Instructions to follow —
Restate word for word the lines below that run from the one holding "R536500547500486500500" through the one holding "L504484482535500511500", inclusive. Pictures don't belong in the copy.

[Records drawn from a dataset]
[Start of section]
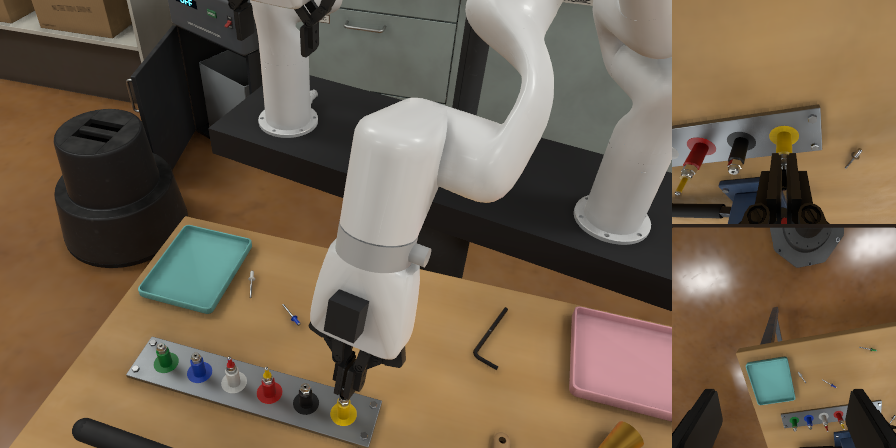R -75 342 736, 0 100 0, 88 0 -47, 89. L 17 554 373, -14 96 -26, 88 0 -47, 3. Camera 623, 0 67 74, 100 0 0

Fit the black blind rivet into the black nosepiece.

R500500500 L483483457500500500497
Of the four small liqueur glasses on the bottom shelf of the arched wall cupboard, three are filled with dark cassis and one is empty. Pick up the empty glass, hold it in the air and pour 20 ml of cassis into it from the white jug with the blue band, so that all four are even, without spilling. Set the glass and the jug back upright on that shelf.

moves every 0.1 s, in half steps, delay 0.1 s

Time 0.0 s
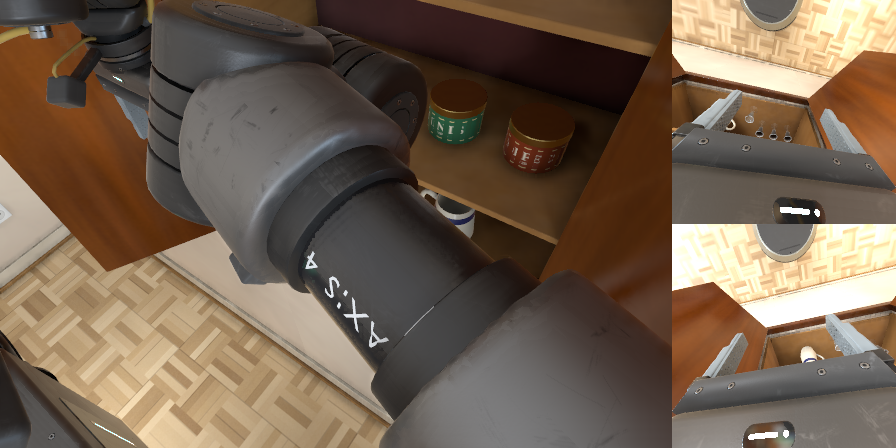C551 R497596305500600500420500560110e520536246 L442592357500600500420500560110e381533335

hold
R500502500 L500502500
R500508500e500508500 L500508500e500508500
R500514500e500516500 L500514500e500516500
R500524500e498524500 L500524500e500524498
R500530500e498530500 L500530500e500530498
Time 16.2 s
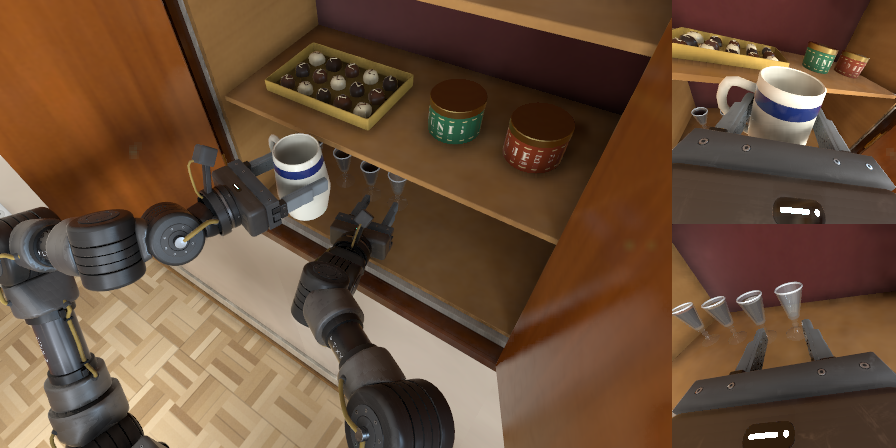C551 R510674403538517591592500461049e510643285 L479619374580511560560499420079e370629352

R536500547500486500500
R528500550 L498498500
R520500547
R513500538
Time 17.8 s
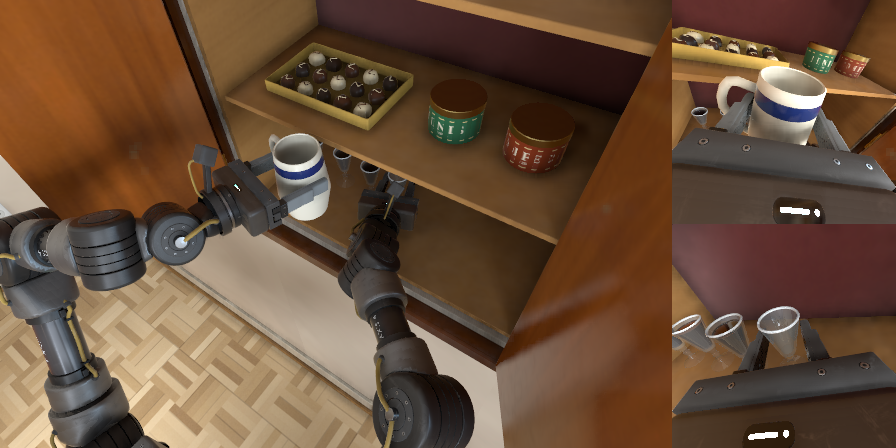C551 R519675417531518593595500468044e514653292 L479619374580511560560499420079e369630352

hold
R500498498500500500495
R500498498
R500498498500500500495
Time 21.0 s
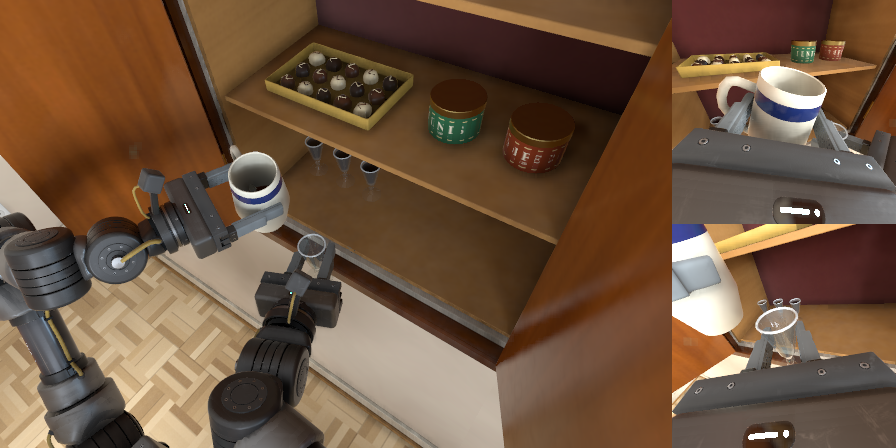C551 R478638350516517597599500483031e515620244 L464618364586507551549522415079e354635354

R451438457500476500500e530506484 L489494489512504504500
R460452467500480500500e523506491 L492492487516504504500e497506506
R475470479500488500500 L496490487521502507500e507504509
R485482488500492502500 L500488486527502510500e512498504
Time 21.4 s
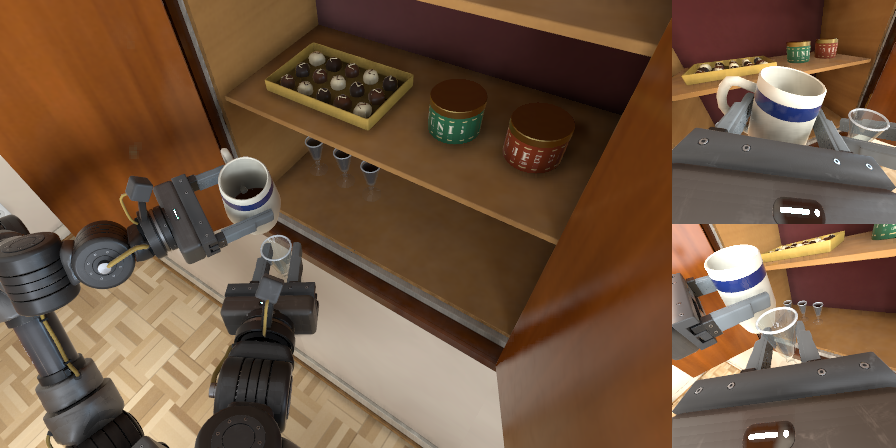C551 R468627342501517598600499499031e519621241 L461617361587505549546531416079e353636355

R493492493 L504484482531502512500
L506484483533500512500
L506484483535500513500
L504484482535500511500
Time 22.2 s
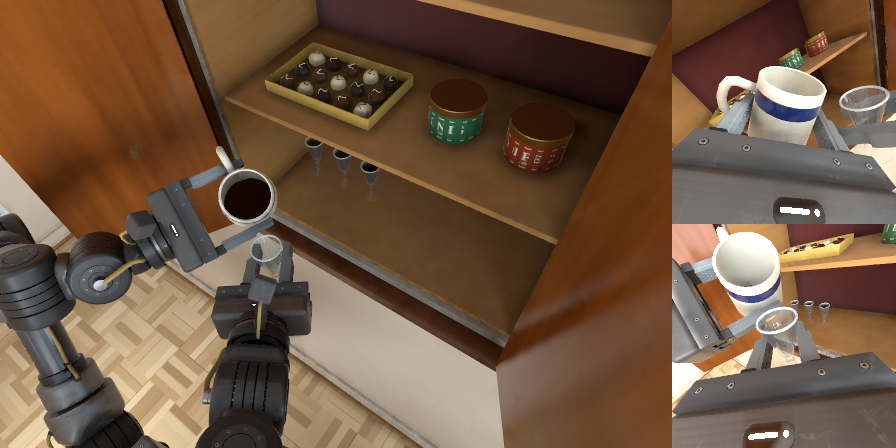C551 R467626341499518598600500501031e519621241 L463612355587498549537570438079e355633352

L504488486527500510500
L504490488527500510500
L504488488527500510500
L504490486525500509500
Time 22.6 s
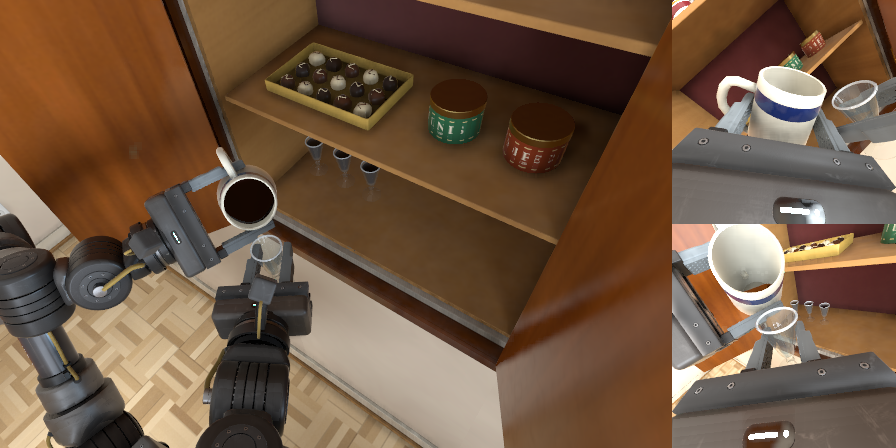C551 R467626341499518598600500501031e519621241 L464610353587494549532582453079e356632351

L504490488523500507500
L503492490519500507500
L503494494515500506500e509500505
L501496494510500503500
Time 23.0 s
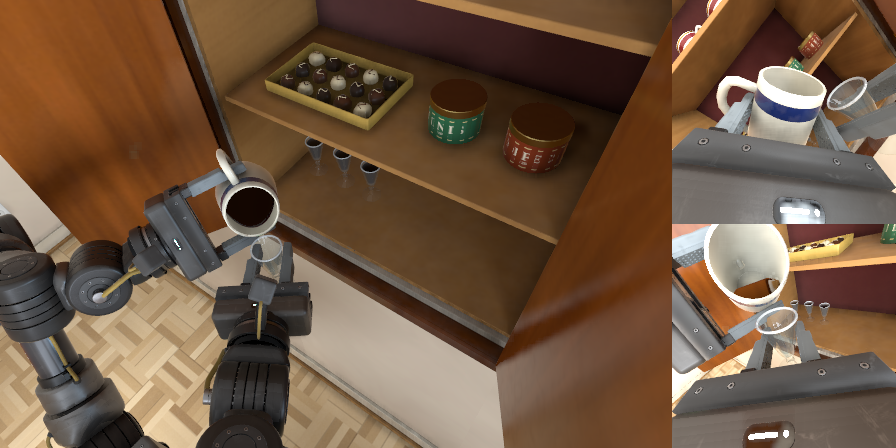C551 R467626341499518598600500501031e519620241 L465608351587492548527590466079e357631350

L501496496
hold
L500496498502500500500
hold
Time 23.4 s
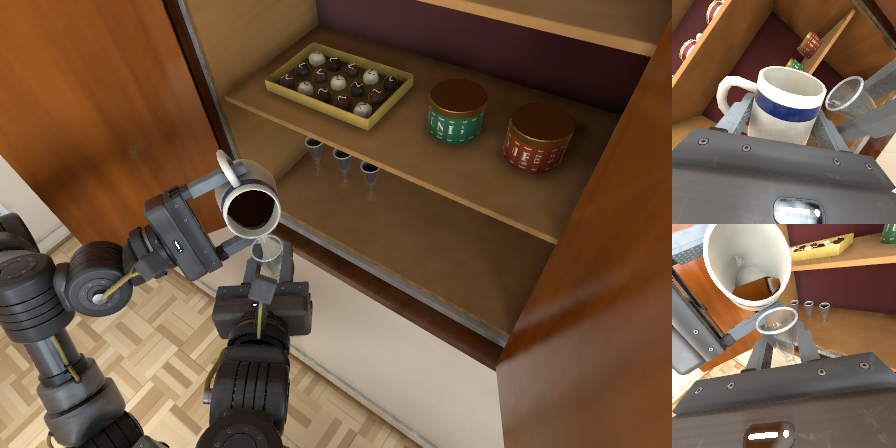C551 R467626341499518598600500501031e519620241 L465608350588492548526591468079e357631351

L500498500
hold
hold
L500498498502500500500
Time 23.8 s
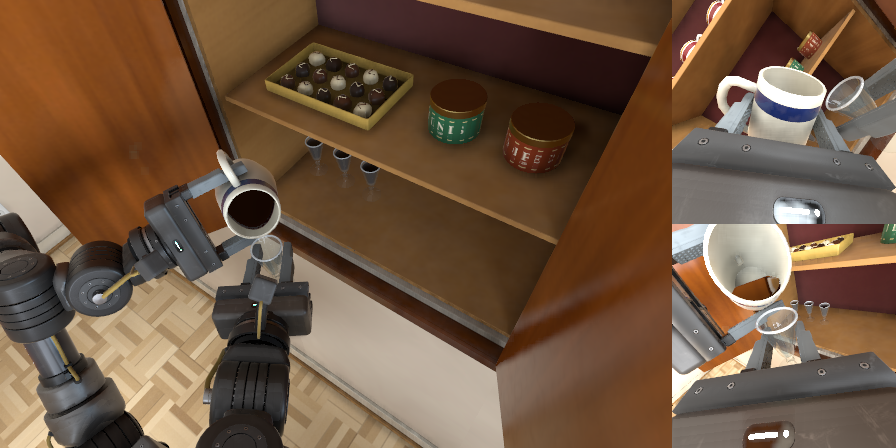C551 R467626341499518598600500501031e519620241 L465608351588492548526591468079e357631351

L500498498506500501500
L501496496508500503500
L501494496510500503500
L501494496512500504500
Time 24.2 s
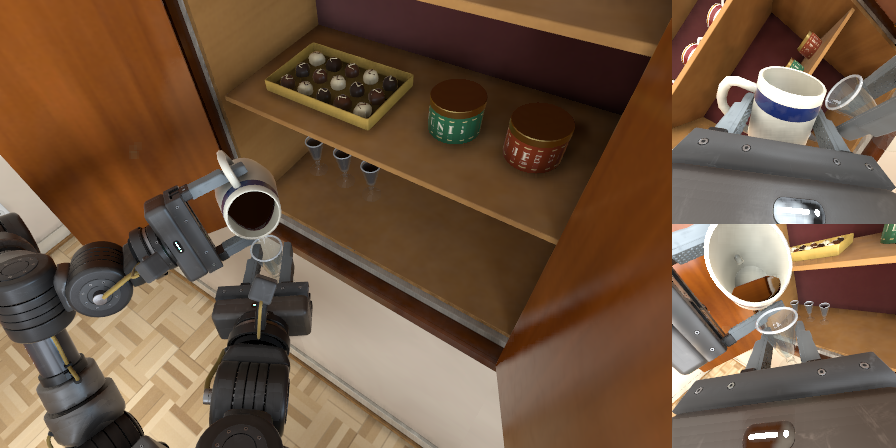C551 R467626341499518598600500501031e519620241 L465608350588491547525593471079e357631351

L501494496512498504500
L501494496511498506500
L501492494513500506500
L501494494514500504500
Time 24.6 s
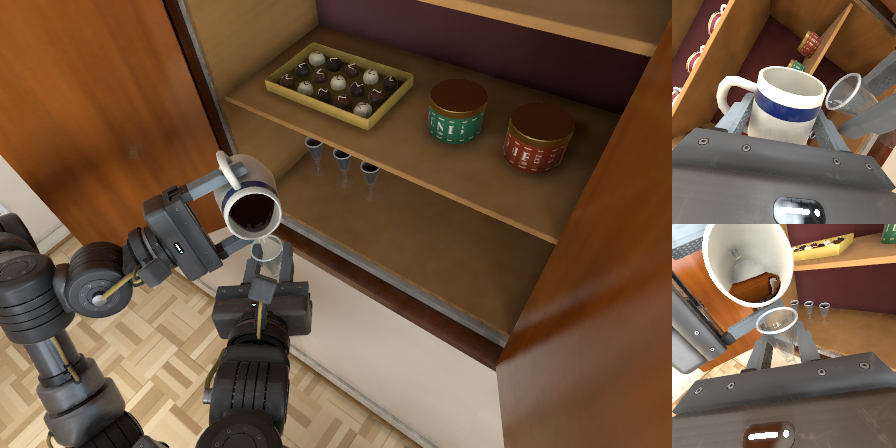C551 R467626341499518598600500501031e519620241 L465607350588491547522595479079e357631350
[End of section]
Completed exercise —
R536500547500486500500
R528500550 L498498500
R520500547
R513500538
Time 17.8 s
C551 R519675417531518593595500468044e514653292 L479619374580511560560499420079e369630352

hold
R500498498500500500495
R500498498
R500498498500500500495
Time 21.0 s
C551 R478638350516517597599500483031e515620244 L464618364586507551549522415079e354635354

R451438457500476500500e530506484 L489494489512504504500
R460452467500480500500e523506491 L492492487516504504500e497506506
R475470479500488500500 L496490487521502507500e507504509
R485482488500492502500 L500488486527502510500e512498504
Time 21.4 s
C551 R468627342501517598600499499031e519621241 L461617361587505549546531416079e353636355

R493492493 L504484482531502512500
L506484483533500512500
L506484483535500513500
L504484482535500511500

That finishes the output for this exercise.